Dimitri, por un momento, fue invadido por el temor. Recibir todo eso implicaba algo más grande, no sabía a qué iba a enfrentarse. Pero, por primera vez, él había forjado un vínculo familiar. Una ola de felicidad recorrió cada rincón de su cuerpo desatando emociones nuevas y únicas que le demostraban la benevolencia de la vida.
—Esto es inoportuno, pero al menos deseo saber quién eres. ¿Puedo saber tu nombre?
—¡Dimitri! No es necesario que sepas mi nombre, mi propio origen debe ser sepultado en este lugar.
Quería saber por qué tanto misterio, pero si no le daba alguna respuesta, lo entendería.
—Hay algo más que debes saber —aseveró el hombre con una seriedad imponente, capaz de avasallar con su temple a cualquiera que lo retara—: si alguien mata al portador de la Corona en el reino de dragones, automáticamente se convierte en rey, teniendo poder absoluto sobre los Clanes y los dragones. Es un poder inimaginable.
—¿Eso significa que tú eras ese portador? Y tu descendiente...
—¡Sí!
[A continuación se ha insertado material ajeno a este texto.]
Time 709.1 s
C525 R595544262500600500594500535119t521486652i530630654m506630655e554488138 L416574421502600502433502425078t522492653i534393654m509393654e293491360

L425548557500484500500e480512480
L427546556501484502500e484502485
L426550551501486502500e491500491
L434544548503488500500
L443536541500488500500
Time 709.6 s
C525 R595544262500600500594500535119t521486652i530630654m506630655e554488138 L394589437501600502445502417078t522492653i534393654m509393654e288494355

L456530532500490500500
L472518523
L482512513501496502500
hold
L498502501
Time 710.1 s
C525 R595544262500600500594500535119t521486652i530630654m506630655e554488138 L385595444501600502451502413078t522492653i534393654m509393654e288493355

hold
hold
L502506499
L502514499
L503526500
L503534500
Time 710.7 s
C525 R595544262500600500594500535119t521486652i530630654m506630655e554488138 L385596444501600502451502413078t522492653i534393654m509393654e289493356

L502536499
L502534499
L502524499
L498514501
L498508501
Es como lo has dicho. Miles de años atrás mi linaje gobernó a través de la sucesión y, si alguno de los descendientes no estaba de acuerdo en la sucesión, se emitía un decreto real en el que se establecía el enfrentamiento entre los futuros herederos y se otorgaba el título al sobreviviente. En ocasiones, tardaba días. La única regla era que uno de ellos muriera para ser el otro merecedor de la Corona. La sangre envuelve como una maldición al que ostenta al poder desde tiempos inmemorables...
—Es demasiado peligroso. ¿Cómo gobernar... a los dragones si ya no existen?
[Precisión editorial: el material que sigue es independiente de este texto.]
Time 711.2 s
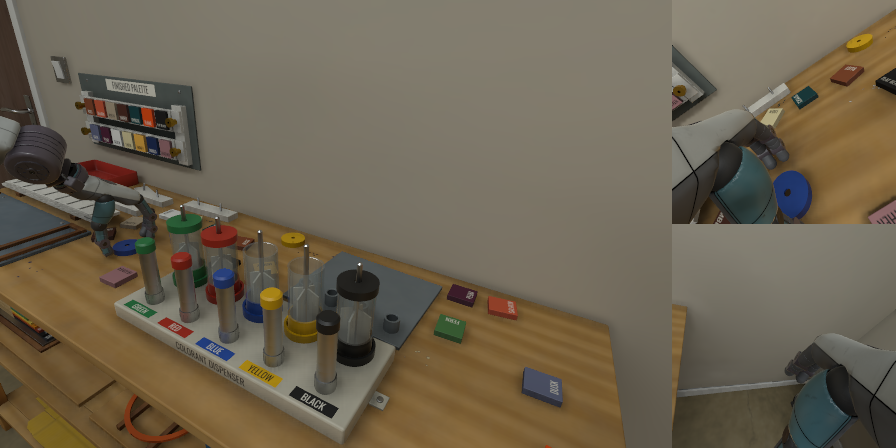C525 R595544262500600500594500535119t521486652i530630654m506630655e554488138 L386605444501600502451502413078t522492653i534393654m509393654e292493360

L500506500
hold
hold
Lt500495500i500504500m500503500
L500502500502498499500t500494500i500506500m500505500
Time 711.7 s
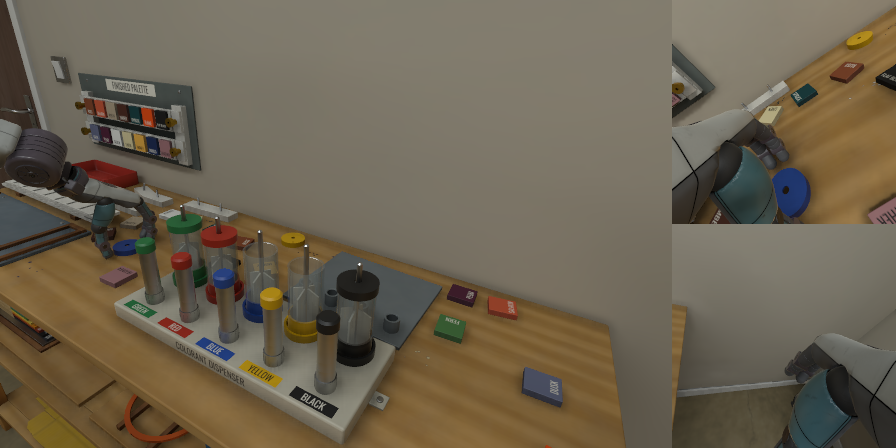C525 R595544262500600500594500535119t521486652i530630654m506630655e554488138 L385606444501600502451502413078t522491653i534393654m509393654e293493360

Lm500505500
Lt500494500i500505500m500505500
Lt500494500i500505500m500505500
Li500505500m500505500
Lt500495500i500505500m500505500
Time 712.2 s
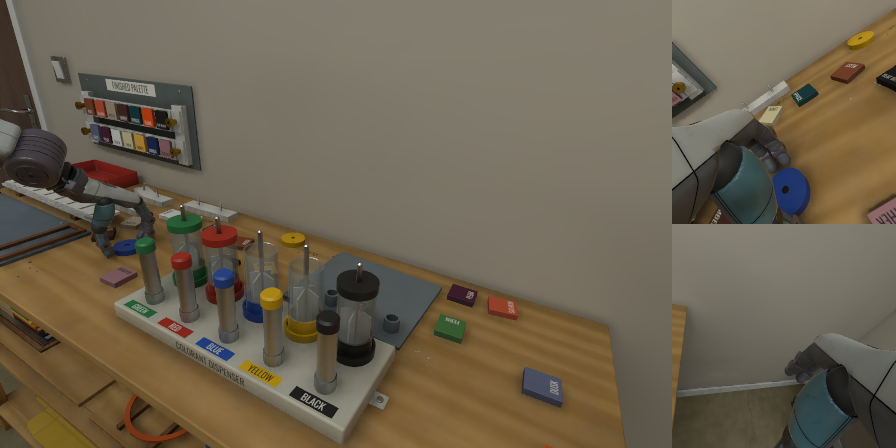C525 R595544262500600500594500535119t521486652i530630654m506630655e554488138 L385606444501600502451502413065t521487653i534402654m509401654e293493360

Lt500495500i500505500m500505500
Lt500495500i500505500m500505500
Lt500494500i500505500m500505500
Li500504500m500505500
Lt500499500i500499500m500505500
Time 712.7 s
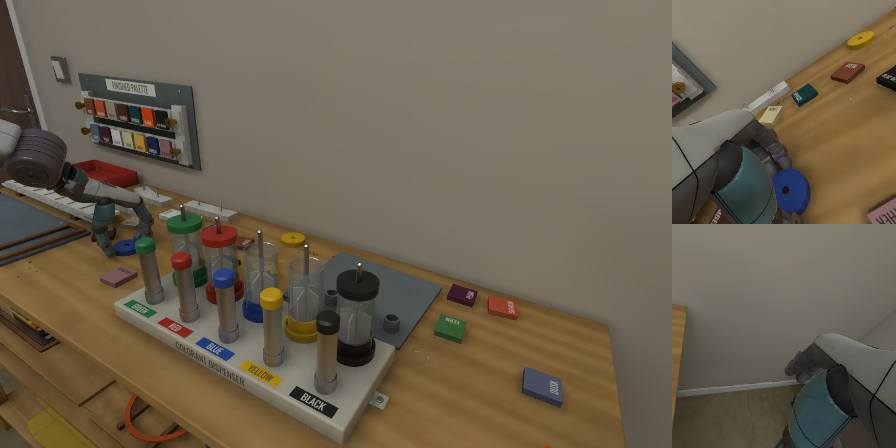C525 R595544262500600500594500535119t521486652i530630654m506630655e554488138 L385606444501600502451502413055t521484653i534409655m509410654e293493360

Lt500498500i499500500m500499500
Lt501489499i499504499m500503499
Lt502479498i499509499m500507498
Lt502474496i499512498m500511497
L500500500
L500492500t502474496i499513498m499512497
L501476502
Estaba pasmado ante sus palabras. Dimitri apenas logró procesar la información. Una nueva guerra por la corona, no podría ni pensarlo, nadie lo conocía y era una ventaja, puesto que el portador de la corona no sabría de la existencia de su guardián, mantendría la distancia asegurándose de mantenerlo sano y salvo, merecía una oportunidad al igual que él.
—Razón suficiente para que su identidad no sea descubierta jamás. La familia, ¿la tienes?
—Lo tengo todo preparado —respondió satisfecho de su búsqueda.
—Creo firmemente en la elección que hiciste.
—Durante la noche, ve al hogar de esa familia, libera esta pequeña luz, es su alma —una lágrima recorrió la mejilla del desconocido que guardaba el misterio de su propia existencia—. No quisiera esto, pero es lo mejor que puedo hacer. Una sola oportunidad de tener su propia vida, sus propios sueños. Es lo único que puedo otorgarle a mi descendiente.
De las manos del hombre flotó una luz pequeña. Dimitri alzó la mano derecha para recibirla, formó una marca dorada en la palma de su mano, luego desapareció. Como si todo hubiese sido un sueño, reaccionó dándose cuenta de que se hallaba nuevamente en la orilla del río.